Lo ha fatto esaminando il caso di una donna che si era dimessa dallo studio del commercialista presso il quale lavorava e che sosteneva di non poter trovare un altro mestiere per problemi di salute. Così, era stato stabilito che l’ex le doveva passare ogni mese l’assegno divorzile, del quale, peraltro, la signora pretendeva un aumento. Senonché, l’uomo ha deciso che fidarsi è bene ma non fidarsi è meglio ed ha assunto degli investigatori per accertarsi del fatto che fosse vera la versione dell’ex moglie.
Così, è stato scoperto che le dimissioni della donna dallo studio di commercialista erano solo «ufficiali», ma che lei continuava a prestarvi attività in nero. In questo modo, si garantiva una doppia entrata: quella del commercialista e quella dell’ex marito.

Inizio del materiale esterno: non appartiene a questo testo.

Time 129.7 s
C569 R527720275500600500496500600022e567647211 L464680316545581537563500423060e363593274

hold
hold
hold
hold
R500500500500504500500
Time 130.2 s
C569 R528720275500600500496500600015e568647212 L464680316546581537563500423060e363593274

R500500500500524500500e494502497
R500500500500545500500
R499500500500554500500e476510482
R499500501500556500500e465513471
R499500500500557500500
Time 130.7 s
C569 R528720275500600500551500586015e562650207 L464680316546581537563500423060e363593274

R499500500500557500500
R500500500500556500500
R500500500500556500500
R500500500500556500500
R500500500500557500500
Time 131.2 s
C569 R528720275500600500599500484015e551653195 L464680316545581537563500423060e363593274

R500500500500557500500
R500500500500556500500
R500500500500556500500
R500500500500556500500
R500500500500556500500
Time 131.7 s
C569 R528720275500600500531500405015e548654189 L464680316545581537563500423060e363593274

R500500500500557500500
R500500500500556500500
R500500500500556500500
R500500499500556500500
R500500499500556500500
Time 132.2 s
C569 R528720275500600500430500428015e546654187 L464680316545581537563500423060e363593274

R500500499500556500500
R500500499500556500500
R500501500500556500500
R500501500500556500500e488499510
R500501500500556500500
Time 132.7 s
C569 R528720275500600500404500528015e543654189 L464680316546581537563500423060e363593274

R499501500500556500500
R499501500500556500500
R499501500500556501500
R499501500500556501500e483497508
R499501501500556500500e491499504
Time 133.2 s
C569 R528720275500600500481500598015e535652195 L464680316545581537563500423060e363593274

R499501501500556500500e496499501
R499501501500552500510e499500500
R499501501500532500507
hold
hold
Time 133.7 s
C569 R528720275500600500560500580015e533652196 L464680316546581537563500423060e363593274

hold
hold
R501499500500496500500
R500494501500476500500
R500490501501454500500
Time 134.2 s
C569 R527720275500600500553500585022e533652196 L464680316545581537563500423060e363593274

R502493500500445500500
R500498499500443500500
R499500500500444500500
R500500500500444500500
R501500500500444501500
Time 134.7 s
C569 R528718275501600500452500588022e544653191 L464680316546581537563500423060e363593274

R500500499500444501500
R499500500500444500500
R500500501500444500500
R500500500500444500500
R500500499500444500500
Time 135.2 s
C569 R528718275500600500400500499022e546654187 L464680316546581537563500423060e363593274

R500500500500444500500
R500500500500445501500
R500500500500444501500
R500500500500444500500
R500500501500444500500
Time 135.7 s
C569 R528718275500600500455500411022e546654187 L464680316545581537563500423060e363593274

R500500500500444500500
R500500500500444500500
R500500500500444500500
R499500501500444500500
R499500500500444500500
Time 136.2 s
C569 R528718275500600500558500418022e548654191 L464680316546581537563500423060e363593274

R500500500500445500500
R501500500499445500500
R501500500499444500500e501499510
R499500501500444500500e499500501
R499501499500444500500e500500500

Il rubinetto, però, è stato chiuso in tribunale. Prima la Corte d’Appello e, poi, la Cassazione non solo hanno respinto la richiesta di aumentare l’assegno divorzile ma hanno anche confermato che chi lavora in nero non ne ha alcun diritto.
A nulla è servito sostenere che tutto è venuto alla luce grazie ad una consulenza tecnica senza considerare i certificati medici depositati dai legali della donna: per la Cassazione, dimostrare anche con un investigatore privato che l’ex coniuge è in grado di lavorare e che, quindi, non ha diritto all’assegno divorzile è perfettamente legittimo.